他含糊地应着,目光却黏在了窗外那飞速掠过的、过于葱茏的绿意上。路是陌生的,又宽又平,早不是记忆中那条被炮弹和马蹄啃噬得千疮百孔、一下雨就变成烂泥塘的崎岖山路。山也是陌生的,当年那些被战火燎得只剩下焦黑树桩、裸露着狰狞岩石的山岭,如今已被层层叠叠、几乎密不透风的松柏、橡树,以及大片他叫不出名字的果树林严严实实地覆盖了。太静了,也太平整了,只有偶尔闪过路旁、刻意保留下来作为“抗战遗址”警示后人的几段残破工事,像不经意间露出的伤疤,才猛地刺他一下。
“爸,到了,就前面这片坡。”儿子的话打断了他的恍惚。
车停在一处地势相对平缓的山坡下。傅承志搀着他,踏上山坡上那条精心修葺过的青石步道。步道两旁立着解说牌,用中英日三种文字简述着当年在此发生的一场阻击战。几个穿着鲜艳冲锋衣的游客说说笑笑地从他们身边走过,举着手机对着漫山遍野的果树和远处层峦叠嶂的风景拍照。
傅水恒慢慢走到步道尽头的一棵老松树下,这树他依稀认得,树干上有一道极深的、扭曲的疤痕,像是被什么东西狠狠劈过,如今边缘已被岁月磨得光滑。他伸出手,干燥的掌心贴上那粗糙、微凉的树皮。就在这里,对,就是这棵树下,一排的弟兄……炮弹下来的时候,他被气浪掀飞,醒来时只剩他一个,和满地的……
他闭上眼,那浓烈的、混杂着硝烟、血腥和泥土焦糊气的味道,仿佛穿透了数十年的光阴,蛮横地灌满了他的鼻腔。耳边似乎又响起了机枪的嘶吼、炮弹尖锐的呼啸,还有弟兄们那带着各地口音的、最后的呐喊与呻吟。
“爸,你看那边,规划得多好,听说秋天来采摘的人特别多。”儿子兴致勃勃地指着山坡另一侧那片显然是精心打理过的果园。

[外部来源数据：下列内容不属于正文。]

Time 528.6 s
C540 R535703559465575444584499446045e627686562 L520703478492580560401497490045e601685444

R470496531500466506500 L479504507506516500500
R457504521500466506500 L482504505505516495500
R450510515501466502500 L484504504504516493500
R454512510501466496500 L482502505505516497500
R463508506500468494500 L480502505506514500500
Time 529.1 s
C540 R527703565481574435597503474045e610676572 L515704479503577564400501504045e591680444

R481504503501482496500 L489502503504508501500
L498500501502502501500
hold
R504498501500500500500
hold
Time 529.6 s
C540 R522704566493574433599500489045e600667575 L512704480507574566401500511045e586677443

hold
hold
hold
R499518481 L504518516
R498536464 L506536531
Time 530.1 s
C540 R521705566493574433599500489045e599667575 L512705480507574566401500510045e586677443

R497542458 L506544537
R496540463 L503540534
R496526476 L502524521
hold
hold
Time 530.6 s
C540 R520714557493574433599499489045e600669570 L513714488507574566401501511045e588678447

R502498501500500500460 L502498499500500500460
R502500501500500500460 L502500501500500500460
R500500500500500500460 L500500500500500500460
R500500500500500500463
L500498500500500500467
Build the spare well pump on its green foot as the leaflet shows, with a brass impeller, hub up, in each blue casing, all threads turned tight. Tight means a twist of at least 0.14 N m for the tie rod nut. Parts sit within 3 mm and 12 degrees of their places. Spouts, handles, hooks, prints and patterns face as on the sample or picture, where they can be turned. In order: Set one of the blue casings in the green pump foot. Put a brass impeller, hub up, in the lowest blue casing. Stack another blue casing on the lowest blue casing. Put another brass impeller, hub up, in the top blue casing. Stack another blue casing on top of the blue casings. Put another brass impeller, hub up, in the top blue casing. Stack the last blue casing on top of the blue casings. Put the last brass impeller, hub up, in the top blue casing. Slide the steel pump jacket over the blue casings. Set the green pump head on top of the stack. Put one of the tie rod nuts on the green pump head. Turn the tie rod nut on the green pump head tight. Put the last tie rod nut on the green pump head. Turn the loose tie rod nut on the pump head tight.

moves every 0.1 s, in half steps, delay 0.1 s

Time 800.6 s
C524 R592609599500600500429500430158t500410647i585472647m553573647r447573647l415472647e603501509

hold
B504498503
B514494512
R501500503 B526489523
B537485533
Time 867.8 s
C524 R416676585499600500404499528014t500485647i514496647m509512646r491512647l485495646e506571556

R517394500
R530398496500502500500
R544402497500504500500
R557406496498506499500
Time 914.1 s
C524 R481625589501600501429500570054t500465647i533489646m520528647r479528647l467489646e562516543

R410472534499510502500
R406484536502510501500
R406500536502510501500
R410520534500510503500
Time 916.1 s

傅水恒“嗯”了一声,收回了手,那幻听幻嗅瞬间消失了,只剩下山风穿过果树林的沙沙声,以及远处游客隐隐的笑语。他沉默着,由儿子扶着,沿着步道慢慢走了一圈。故地重游,寻找的究竟是什么?是那些早已化为黄土的战友?是那个在枪林弹雨中瑟瑟发抖、却又咬牙坚持下来的年轻自己?还是仅仅为了印证记忆深处那些不敢轻易触碰的画面,并非一场虚幻的噩梦?
他找不到答案。这里太整洁,太安宁,太像一个被精心布置的舞台,上演着与过去截然不同的、欣欣向荣的剧目。他这颗从旧日硝烟里爬出来的、不合时宜的灵魂,倒显得格格不入了。
下山时,儿子为了抄近路,拐上了一条杂草掩映的土径。走不多远,路旁闪出几间略显破败的老屋,与山下那些贴着白瓷砖的新房形成鲜明对比。一个穿着旧中山装、头发梳得一丝不苟的老者,正拄着拐杖,站在自家院门口,眯着眼打量着他们这两个不速之客。老者的目光在傅水恒脸上停留了片刻,浑浊的眼中忽然闪过一丝极亮的光。
“喂!那位老哥!”老者的声音带着浓重的本地口音,有些沙哑,却透着一股急切,“你……你是不是……恒娃子?”
傅水恒猛地停住脚步,心头剧震。这个几乎被他自己都遗忘的小名,像一颗投入古井的石子,激起了层层涟漪。他仔细端详着老者那布满沟壑的脸,试图从上面找出熟悉的痕迹。
老者颤巍巍地上前几步,激动地用拐杖点着地:“是我啊!石蛋!李石蛋!当年……当年在歪脖子岭那边,是你把我从死水洼里背出来的!你忘了?你胳膊上还让小鬼子咬了一口!”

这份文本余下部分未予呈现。